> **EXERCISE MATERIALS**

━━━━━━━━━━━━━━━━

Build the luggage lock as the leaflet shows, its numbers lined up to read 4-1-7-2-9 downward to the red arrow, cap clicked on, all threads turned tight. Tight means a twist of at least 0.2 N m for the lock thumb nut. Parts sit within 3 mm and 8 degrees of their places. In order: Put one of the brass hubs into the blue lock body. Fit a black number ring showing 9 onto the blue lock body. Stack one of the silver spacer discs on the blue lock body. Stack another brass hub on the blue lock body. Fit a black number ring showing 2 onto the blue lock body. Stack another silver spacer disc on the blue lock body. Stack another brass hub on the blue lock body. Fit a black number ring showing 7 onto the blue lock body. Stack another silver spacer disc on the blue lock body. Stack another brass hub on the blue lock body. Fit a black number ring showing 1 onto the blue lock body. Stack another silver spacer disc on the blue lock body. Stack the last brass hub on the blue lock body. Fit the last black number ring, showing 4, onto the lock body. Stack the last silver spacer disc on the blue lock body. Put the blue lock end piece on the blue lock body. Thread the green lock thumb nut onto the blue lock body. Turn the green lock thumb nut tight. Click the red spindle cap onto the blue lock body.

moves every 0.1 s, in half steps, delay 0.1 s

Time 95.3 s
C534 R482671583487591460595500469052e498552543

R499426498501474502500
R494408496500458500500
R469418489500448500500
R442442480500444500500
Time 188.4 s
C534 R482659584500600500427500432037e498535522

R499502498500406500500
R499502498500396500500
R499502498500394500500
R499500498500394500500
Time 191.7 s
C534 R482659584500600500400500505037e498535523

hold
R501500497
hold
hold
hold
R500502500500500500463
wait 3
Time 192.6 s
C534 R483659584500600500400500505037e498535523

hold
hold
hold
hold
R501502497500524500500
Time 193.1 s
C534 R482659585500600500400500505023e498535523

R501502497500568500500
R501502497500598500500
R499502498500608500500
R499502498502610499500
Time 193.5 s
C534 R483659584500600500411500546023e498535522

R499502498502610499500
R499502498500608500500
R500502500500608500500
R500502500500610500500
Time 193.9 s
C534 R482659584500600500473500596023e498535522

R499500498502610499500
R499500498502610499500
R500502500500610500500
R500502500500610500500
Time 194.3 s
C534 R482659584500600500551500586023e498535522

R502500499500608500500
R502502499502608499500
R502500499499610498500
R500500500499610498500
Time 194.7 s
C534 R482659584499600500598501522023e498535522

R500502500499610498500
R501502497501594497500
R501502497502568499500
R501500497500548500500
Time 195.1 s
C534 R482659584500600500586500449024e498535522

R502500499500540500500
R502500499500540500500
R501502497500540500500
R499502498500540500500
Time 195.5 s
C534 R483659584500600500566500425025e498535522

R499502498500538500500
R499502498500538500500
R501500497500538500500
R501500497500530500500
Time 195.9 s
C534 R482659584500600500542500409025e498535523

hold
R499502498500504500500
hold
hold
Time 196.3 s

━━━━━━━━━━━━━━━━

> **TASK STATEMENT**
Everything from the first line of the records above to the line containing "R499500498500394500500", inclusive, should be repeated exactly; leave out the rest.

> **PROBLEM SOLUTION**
Build the luggage lock as the leaflet shows, its numbers lined up to read 4-1-7-2-9 downward to the red arrow, cap clicked on, all threads turned tight. Tight means a twist of at least 0.2 N m for the lock thumb nut. Parts sit within 3 mm and 8 degrees of their places. In order: Put one of the brass hubs into the blue lock body. Fit a black number ring showing 9 onto the blue lock body. Stack one of the silver spacer discs on the blue lock body. Stack another brass hub on the blue lock body. Fit a black number ring showing 2 onto the blue lock body. Stack another silver spacer disc on the blue lock body. Stack another brass hub on the blue lock body. Fit a black number ring showing 7 onto the blue lock body. Stack another silver spacer disc on the blue lock body. Stack another brass hub on the blue lock body. Fit a black number ring showing 1 onto the blue lock body. Stack another silver spacer disc on the blue lock body. Stack the last brass hub on the blue lock body. Fit the last black number ring, showing 4, onto the lock body. Stack the last silver spacer disc on the blue lock body. Put the blue lock end piece on the blue lock body. Thread the green lock thumb nut onto the blue lock body. Turn the green lock thumb nut tight. Click the red spindle cap onto the blue lock body.

moves every 0.1 s, in half steps, delay 0.1 s

Time 95.3 s
C534 R482671583487591460595500469052e498552543

R499426498501474502500
R494408496500458500500
R469418489500448500500
R442442480500444500500
Time 188.4 s
C534 R482659584500600500427500432037e498535522

R499502498500406500500
R499502498500396500500
R499502498500394500500
R499500498500394500500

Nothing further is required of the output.